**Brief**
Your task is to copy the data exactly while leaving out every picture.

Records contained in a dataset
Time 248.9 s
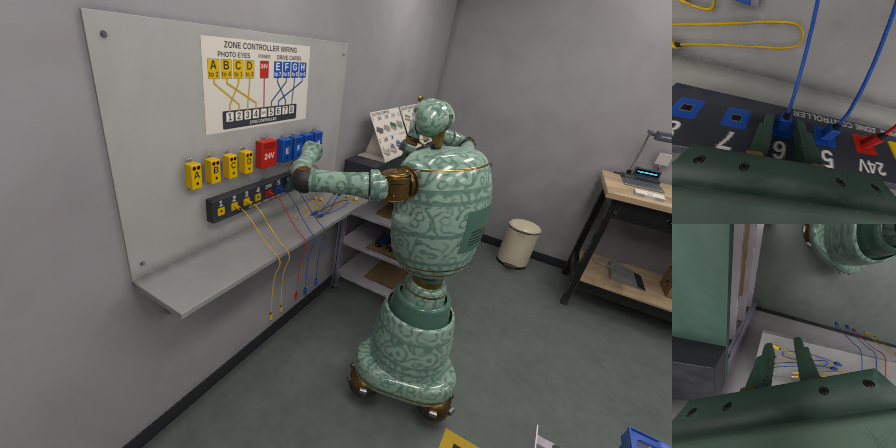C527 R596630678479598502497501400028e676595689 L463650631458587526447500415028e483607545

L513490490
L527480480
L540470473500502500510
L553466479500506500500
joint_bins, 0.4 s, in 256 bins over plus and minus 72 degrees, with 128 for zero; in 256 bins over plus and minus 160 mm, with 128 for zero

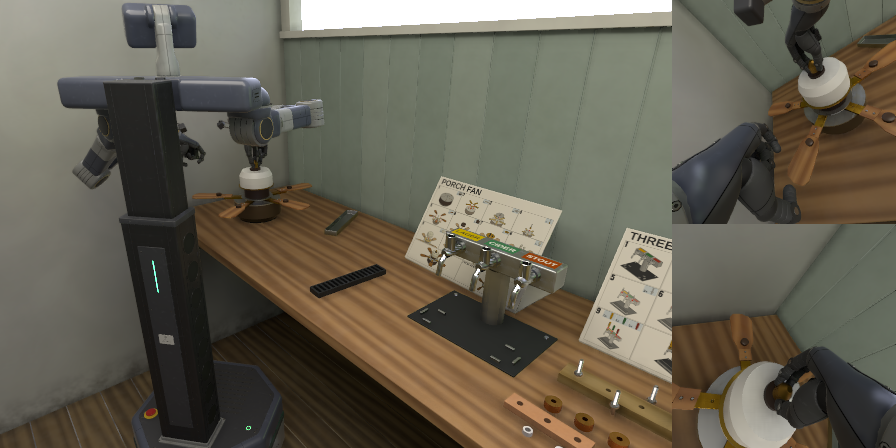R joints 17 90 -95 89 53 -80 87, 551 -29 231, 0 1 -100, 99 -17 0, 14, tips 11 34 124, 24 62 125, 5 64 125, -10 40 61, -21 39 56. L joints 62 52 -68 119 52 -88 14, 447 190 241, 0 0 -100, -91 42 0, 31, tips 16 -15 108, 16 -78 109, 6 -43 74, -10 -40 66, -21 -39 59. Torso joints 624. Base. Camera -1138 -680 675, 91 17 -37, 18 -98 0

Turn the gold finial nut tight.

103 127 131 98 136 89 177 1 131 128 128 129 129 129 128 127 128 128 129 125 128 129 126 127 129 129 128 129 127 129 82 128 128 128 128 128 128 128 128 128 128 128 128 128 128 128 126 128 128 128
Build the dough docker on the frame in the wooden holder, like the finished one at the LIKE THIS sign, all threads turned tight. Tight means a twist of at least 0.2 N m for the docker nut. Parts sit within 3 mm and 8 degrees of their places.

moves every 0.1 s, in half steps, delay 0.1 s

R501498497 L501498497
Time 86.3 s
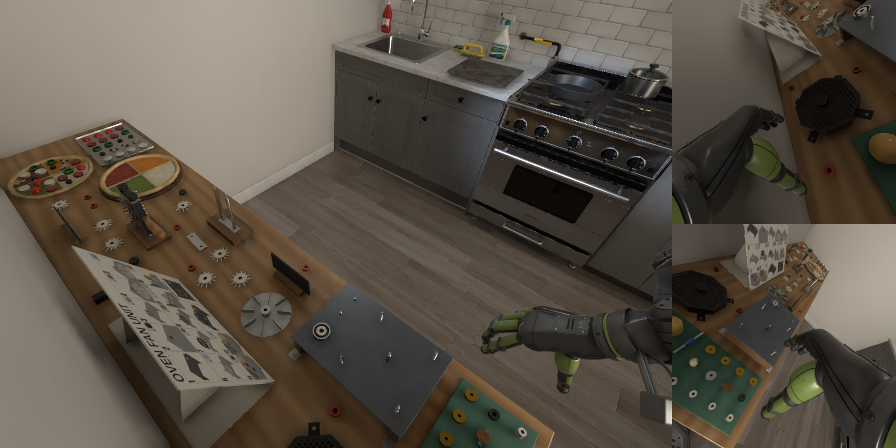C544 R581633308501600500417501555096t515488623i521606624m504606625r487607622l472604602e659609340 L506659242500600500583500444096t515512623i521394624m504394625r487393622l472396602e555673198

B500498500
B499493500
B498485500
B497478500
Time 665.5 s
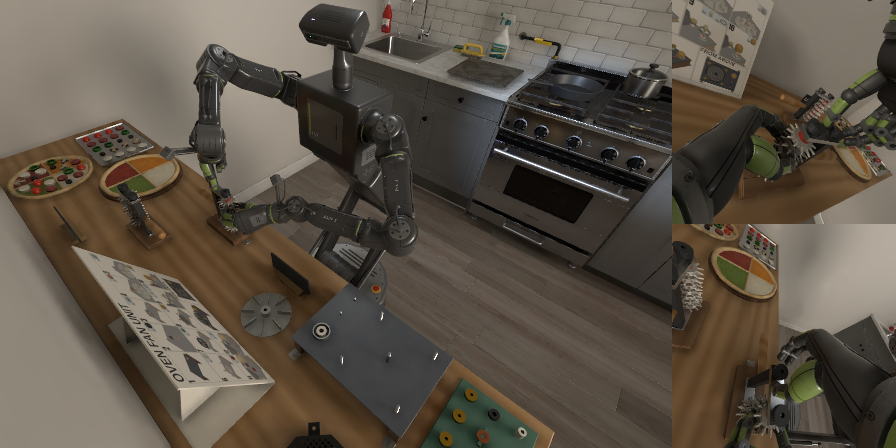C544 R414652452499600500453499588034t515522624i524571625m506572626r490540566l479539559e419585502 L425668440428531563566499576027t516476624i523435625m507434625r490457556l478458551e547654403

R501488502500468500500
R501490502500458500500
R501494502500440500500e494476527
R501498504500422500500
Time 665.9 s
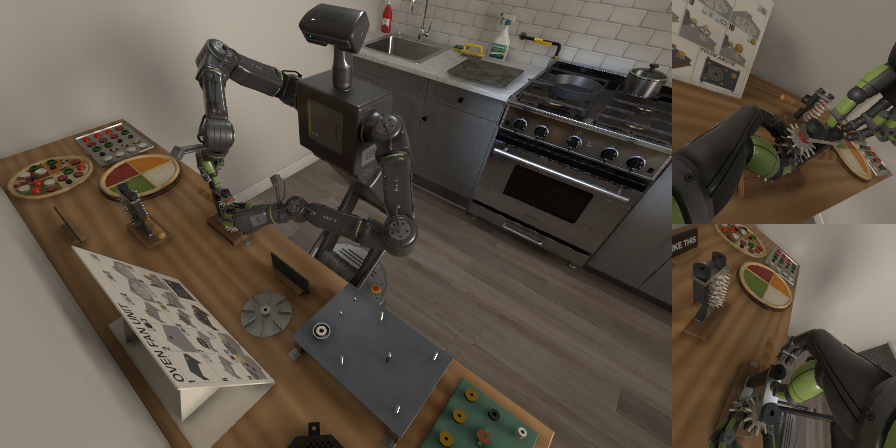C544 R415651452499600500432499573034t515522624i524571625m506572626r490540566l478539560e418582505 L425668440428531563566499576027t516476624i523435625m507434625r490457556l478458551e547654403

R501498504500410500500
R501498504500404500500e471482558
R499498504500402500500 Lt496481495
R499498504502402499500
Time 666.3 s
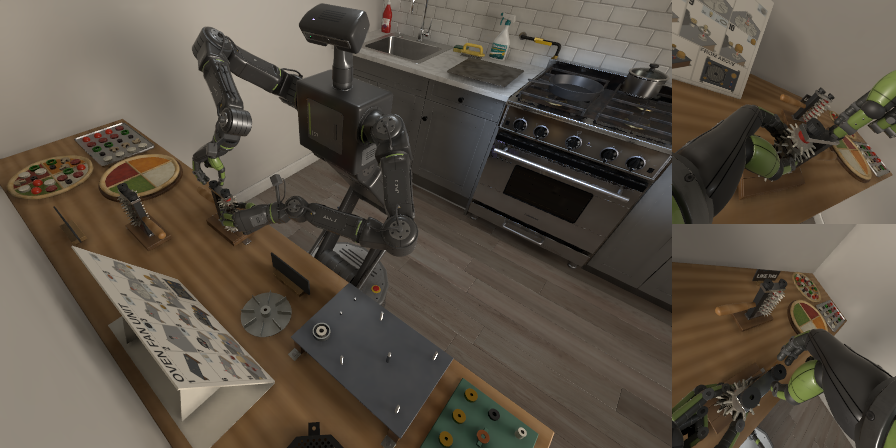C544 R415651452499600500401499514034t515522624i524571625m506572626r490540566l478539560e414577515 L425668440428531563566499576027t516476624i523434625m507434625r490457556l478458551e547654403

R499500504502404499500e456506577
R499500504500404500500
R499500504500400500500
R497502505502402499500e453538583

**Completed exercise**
Time 248.9 s
C527 R596630678479598502497501400028e676595689 L463650631458587526447500415028e483607545

L513490490
L527480480
L540470473500502500510
L553466479500506500500
joint_bins, 0.4 s, in 256 bins over plus and minus 72 degrees, with 128 for zero; in 256 bins over plus and minus 160 mm, with 128 for zero

R joints 17 90 -95 89 53 -80 87, 551 -29 231, 0 1 -100, 99 -17 0, 14, tips 11 34 124, 24 62 125, 5 64 125, -10 40 61, -21 39 56. L joints 62 52 -68 119 52 -88 14, 447 190 241, 0 0 -100, -91 42 0, 31, tips 16 -15 108, 16 -78 109, 6 -43 74, -10 -40 66, -21 -39 59. Torso joints 624. Base. Camera -1138 -680 675, 91 17 -37, 18 -98 0

Turn the gold finial nut tight.

103 127 131 98 136 89 177 1 131 128 128 129 129 129 128 127 128 128 129 125 128 129 126 127 129 129 128 129 127 129 82 128 128 128 128 128 128 128 128 128 128 128 128 128 128 128 126 128 128 128
Build the dough docker on the frame in the wooden holder, like the finished one at the LIKE THIS sign, all threads turned tight. Tight means a twist of at least 0.2 N m for the docker nut. Parts sit within 3 mm and 8 degrees of their places.

moves every 0.1 s, in half steps, delay 0.1 s

R501498497 L501498497
Time 86.3 s
C544 R581633308501600500417501555096t515488623i521606624m504606625r487607622l472604602e659609340 L506659242500600500583500444096t515512623i521394624m504394625r487393622l472396602e555673198

B500498500
B499493500
B498485500
B497478500
Time 665.5 s
C544 R414652452499600500453499588034t515522624i524571625m506572626r490540566l479539559e419585502 L425668440428531563566499576027t516476624i523435625m507434625r490457556l478458551e547654403

R501488502500468500500
R501490502500458500500
R501494502500440500500e494476527
R501498504500422500500
Time 665.9 s
C544 R415651452499600500432499573034t515522624i524571625m506572626r490540566l478539560e418582505 L425668440428531563566499576027t516476624i523435625m507434625r490457556l478458551e547654403

R501498504500410500500
R501498504500404500500e471482558
R499498504500402500500 Lt496481495
R499498504502402499500
Time 666.3 s
C544 R415651452499600500401499514034t515522624i524571625m506572626r490540566l478539560e414577515 L425668440428531563566499576027t516476624i523434625m507434625r490457556l478458551e547654403

R499500504502404499500e456506577
R499500504500404500500
R499500504500400500500
R497502505502402499500e453538583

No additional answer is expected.